仮に払戻制限無効主張が認められ、払戻請求が認められた場合であっても、払戻額がいくらになるのかが問題となってきます。
その評価については、エクシア合同会社が出資者に対して毎月通知している評価額がありますが、これについて、エクシア合同会社が争わなければ、裁判所としては、その額を前提とした判決を書くのではないかと考えます。その場合、①持分払戻額≦剰余金額は問題がないですが、②剰余金額<持分払戻額≦簿価純資産額、ないし、③簿価純資産額<持分払戻額である場合は、エクシア合同会社としては債権者保護手続をその後取っていかなくてはならなりません。②、③の場合に、手続きをとらないで持分を払戻した場合は、出資の払戻しに関する業務を執行した社員は、その合同会社に対し、出資の払戻しを受けた社員と連帯して、出資払戻額に相当する金銭を支払う義務を負うことになるため、出資の払戻しを受ける側としてもエクシアの財務状況は気になるところだと思います。
訴訟1での契約の取消の主張については、払戻制限について、定款に書かれていることと説明が異なることを主張していますので、説明が異なっていたことをどのように立証できるかにかかってきます。
仮に、定款15条但書が有効であるとした場合、その定款による制限が合理的なものなのかを判断する必要があるでしょう。仮にエクシアが主張するように利益が出ていて、払戻しの財源があるにもかかわらず、払戻さないのは合理的ではないため、どういった財務状況にあり、払戻総額を決め、どのように払戻金額の割り当てをおこなったのかが明らかになる必要があります。」
まとめ
やはり投資は自己責任になってしまうのでしょうか。
昨年11月9日、不特定多数から投資を募っていた「ジュビリーエース」の金融商品取引法違反では、玉井暁容疑者(53)など7名が逮捕されました。民事訴訟での投資金の回収が困難であれば、せめて被害者のために事件化することを望みます。

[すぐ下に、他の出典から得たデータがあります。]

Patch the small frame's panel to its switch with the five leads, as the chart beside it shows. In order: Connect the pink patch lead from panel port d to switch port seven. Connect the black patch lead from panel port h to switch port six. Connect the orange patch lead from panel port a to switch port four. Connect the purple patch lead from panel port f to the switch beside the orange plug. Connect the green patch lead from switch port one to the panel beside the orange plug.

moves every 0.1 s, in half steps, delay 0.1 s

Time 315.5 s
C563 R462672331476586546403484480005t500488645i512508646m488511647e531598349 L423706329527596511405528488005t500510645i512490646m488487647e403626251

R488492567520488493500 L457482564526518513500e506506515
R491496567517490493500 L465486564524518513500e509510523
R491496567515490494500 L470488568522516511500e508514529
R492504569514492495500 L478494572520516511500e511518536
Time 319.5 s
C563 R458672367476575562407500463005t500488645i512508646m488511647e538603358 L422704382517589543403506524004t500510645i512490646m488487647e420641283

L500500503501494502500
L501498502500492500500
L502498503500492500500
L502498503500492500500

ジュビリーエースの事件の際は『専用サイトに配当が表示され安心していたが、2020年11月頃から出金ができなくなった』との被害が相次ぎ、警視庁捜査2課が捜査を開始し、逮捕に至った例があります。
当方が知る限り、現在「東京地方裁判所」で行われている民事裁判は16件です。一刻も早く事件化することを求める一方、エクシアがこれらの民事裁判にどのように対応していくか注目します。